The judge noted that, to apply Cofemel (no additional requirement for a work to be aesthetic) , the Court would need to treat the House of Lord's comments in Hensher around artistry and "eye appeal" as meaning the same as the EU test for originality (ie that the work reflects the "personality of its author, as an expression of his free and creative choices"). That could not be right. The judge therefore concluded that UK and EU law on this issue are irreconcilable. Following the EU position would go against the language of the CDPA and parliament's intention.
The court concluded that, while the prototype was original, created skilfully and had aesthetic appeal, it did not satisfy the artistic craftsmanship requirement in section 4(1)(c) – it was not the result of a mind with a desire "to produce something of beauty which would have an artistic justification for its own existence" and the designer was not an artist in the sense that they "used their creative ability to produce something which has aesthetic appeal". Rather, the evidence pointed to the WaterRower being a "commercial development…with a design of aspirational sensory impact", not a work of craftsmanship that was artistic. It was therefore not protected by copyright.

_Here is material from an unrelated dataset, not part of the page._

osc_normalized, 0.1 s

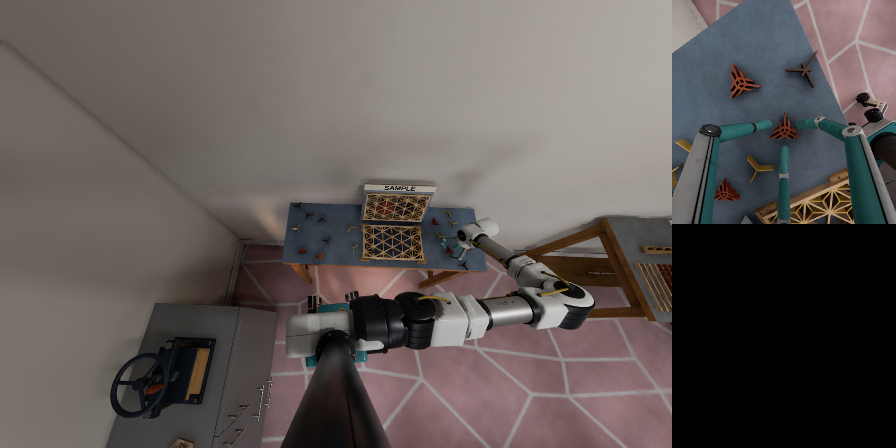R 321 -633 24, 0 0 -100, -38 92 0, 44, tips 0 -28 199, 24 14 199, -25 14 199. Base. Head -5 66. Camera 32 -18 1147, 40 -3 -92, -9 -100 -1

What does this mean for you?
- The outcome leaves an (expected) discrepancy between EU and UK copyright protection for works of applied art. The threshold for protection is much higher in the UK than in the EU. Those seeking to protect product shapes in the UK might consider registered design, patent or trade mark protection.
- However, even if a work of applied art does not meet the higher UK threshold for copyright protection, it might still be protected by copyright in the EU following the recent Kwantum v Vitra case. This provides that copyright subsists - and can be enforced - in works of applied art in the EU provided the work meets the EU's originality requirement (even if copyright does not subsist in the country of origin of the work).
- The WaterRower ruling also emphasises the importance of maintaining detailed records throughout the design process. The judge left open the possibility that a work of applied art might qualify as a work of 'artistic craftsmanship' under the CDPA but made it clear that there would need to be substantial evidence as to the artistic intentions of the designer to convince the court.